In preview mode, you’ll be able to navigate between the element view and the checklist view. At this stage, the transition makes use of the default animation for navigation stacks, with none customized results.

Now it involves the enjoyable half. Let’s create the hero animation through the use of the brand new NavigationTransition protocol. The very first step is to outline a namespace for the animation. In ContentView, declare the next namespace variable:

@Namespace var namespace

Subsequent, apply the matchedTransitionSource modifier to the supply view, which is the picture view within the checklist. Then, use the navigationTransition modifier on the element view. Replace your code as proven beneath:

NavigationLink {
    DetailView(cafe: cafe)
        .navigationTransition(.zoom(sourceID: cafe.id, in: namespace))
        .toolbarVisibility(.hidden, for: .navigationBar)
    
} label: {
    Picture(cafe.picture)
        .resizable()
        .scaledToFill()
        .body(minWidth: 0, maxWidth: .infinity)
        .body(peak: 400)
        .clipShape(RoundedRectangle(cornerRadius: 20))
        .matchedTransitionSource(id: cafe.id, in: namespace)
}

To boost the visible expertise, I’ve included the toolbarVisibility modifier to hide the navigation bar. This removes the Again button from view, making a extra immersive full-screen presentation of the cafe picture.

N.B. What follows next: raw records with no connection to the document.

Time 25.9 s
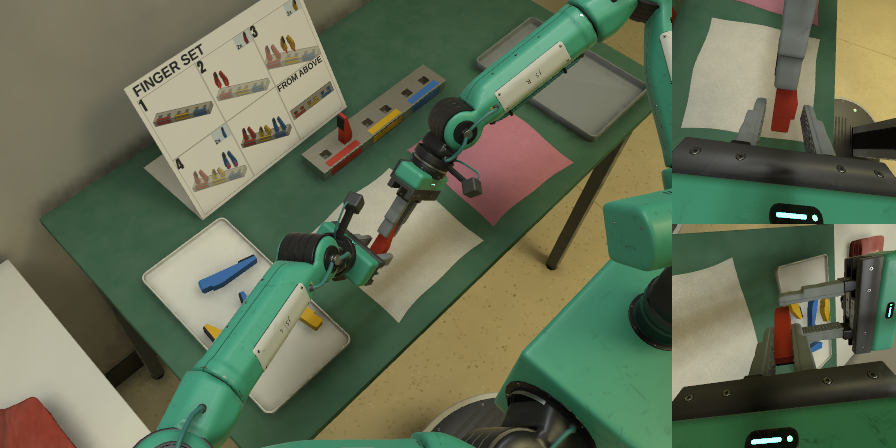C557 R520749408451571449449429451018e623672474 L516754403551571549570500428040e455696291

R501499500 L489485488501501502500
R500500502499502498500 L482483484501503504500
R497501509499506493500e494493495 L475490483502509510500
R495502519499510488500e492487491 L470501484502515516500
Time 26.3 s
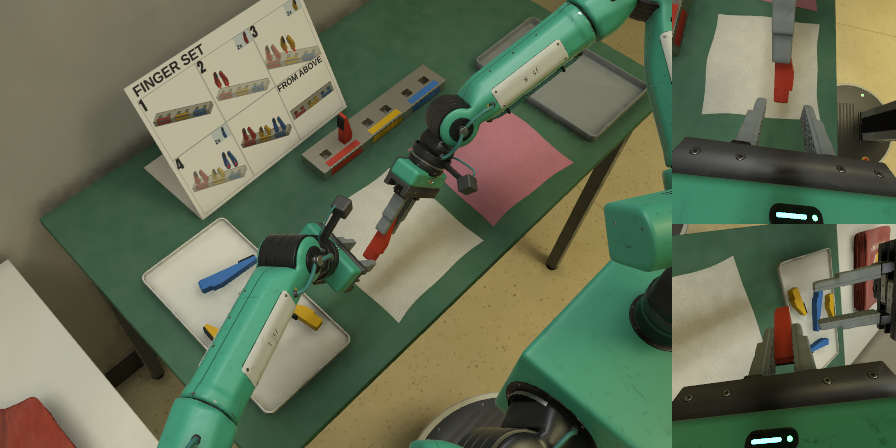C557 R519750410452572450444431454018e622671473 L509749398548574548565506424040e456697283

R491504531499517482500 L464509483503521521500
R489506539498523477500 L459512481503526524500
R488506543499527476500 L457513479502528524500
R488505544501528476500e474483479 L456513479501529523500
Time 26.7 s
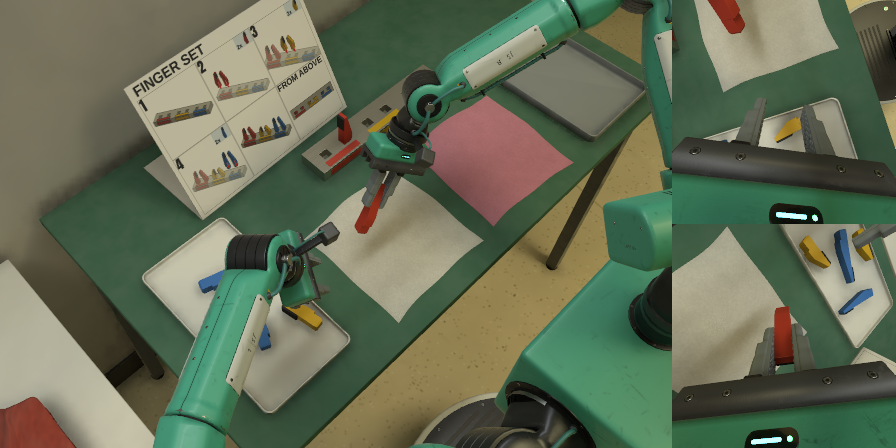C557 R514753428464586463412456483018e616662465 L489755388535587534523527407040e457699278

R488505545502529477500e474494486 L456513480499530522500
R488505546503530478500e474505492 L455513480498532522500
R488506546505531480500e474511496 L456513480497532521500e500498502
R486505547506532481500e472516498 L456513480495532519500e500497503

In preview mode, check the app by tapping a restaurant picture. It should show a full-screen picture with a hero animation. To return to the checklist, both faucet the “X” button or just drag the picture downwards. The app will animate the picture again to its authentic place within the checklist, offering a fluid and intuitive person expertise.

Abstract

The brand new NavigationTransition protocol has made it remarkably easy for builders to create hero animations for view transitions, permitting for a richer person expertise with only a few traces of code. Think about exploring this new characteristic to raise your app’s interactivity and person satisfaction.

It is vital to notice that this API is simply appropriate with iOS 18 and later. In case your app must assist older iOS variations, you will must implement the animation your self. Our “Mastering SwiftUI” ebook supplies steerage on learn how to obtain this.